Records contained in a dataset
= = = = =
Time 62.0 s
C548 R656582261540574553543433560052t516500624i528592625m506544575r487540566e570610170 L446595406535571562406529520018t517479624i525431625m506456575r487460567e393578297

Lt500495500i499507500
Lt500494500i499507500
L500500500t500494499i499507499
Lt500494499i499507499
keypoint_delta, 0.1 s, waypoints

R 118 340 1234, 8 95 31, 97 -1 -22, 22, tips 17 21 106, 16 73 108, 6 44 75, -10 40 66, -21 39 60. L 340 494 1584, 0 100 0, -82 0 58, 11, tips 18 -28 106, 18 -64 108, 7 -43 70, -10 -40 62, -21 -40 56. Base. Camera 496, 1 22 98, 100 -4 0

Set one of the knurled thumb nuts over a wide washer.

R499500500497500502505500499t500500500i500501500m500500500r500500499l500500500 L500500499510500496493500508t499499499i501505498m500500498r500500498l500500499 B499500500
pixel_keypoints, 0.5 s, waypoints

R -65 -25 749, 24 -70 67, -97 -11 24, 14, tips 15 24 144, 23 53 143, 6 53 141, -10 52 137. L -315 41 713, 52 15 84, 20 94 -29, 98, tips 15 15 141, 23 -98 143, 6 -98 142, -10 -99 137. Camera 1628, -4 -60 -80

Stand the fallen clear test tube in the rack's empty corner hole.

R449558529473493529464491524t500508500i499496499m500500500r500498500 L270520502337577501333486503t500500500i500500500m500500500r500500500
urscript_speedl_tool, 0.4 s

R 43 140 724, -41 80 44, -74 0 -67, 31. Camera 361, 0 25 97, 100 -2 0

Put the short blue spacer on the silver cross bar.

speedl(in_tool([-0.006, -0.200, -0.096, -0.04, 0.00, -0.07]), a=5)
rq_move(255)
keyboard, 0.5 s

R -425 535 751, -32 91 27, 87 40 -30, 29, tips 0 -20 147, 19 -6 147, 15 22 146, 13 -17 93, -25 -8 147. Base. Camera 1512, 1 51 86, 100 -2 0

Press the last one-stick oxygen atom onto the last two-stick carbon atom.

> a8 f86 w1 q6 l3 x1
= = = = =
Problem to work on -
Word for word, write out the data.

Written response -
Time 62.0 s
C548 R656582261540574553543433560052t516500624i528592625m506544575r487540566e570610170 L446595406535571562406529520018t517479624i525431625m506456575r487460567e393578297

Lt500495500i499507500
Lt500494500i499507500
L500500500t500494499i499507499
Lt500494499i499507499
keypoint_delta, 0.1 s, waypoints

R 118 340 1234, 8 95 31, 97 -1 -22, 22, tips 17 21 106, 16 73 108, 6 44 75, -10 40 66, -21 39 60. L 340 494 1584, 0 100 0, -82 0 58, 11, tips 18 -28 106, 18 -64 108, 7 -43 70, -10 -40 62, -21 -40 56. Base. Camera 496, 1 22 98, 100 -4 0

Set one of the knurled thumb nuts over a wide washer.

R499500500497500502505500499t500500500i500501500m500500500r500500499l500500500 L500500499510500496493500508t499499499i501505498m500500498r500500498l500500499 B499500500
pixel_keypoints, 0.5 s, waypoints

R -65 -25 749, 24 -70 67, -97 -11 24, 14, tips 15 24 144, 23 53 143, 6 53 141, -10 52 137. L -315 41 713, 52 15 84, 20 94 -29, 98, tips 15 15 141, 23 -98 143, 6 -98 142, -10 -99 137. Camera 1628, -4 -60 -80

Stand the fallen clear test tube in the rack's empty corner hole.

R449558529473493529464491524t500508500i499496499m500500500r500498500 L270520502337577501333486503t500500500i500500500m500500500r500500500
urscript_speedl_tool, 0.4 s

R 43 140 724, -41 80 44, -74 0 -67, 31. Camera 361, 0 25 97, 100 -2 0

Put the short blue spacer on the silver cross bar.

speedl(in_tool([-0.006, -0.200, -0.096, -0.04, 0.00, -0.07]), a=5)
rq_move(255)
keyboard, 0.5 s

R -425 535 751, -32 91 27, 87 40 -30, 29, tips 0 -20 147, 19 -6 147, 15 22 146, 13 -17 93, -25 -8 147. Base. Camera 1512, 1 51 86, 100 -2 0

Press the last one-stick oxygen atom onto the last two-stick carbon atom.

> a8 f86 w1 q6 l3 x1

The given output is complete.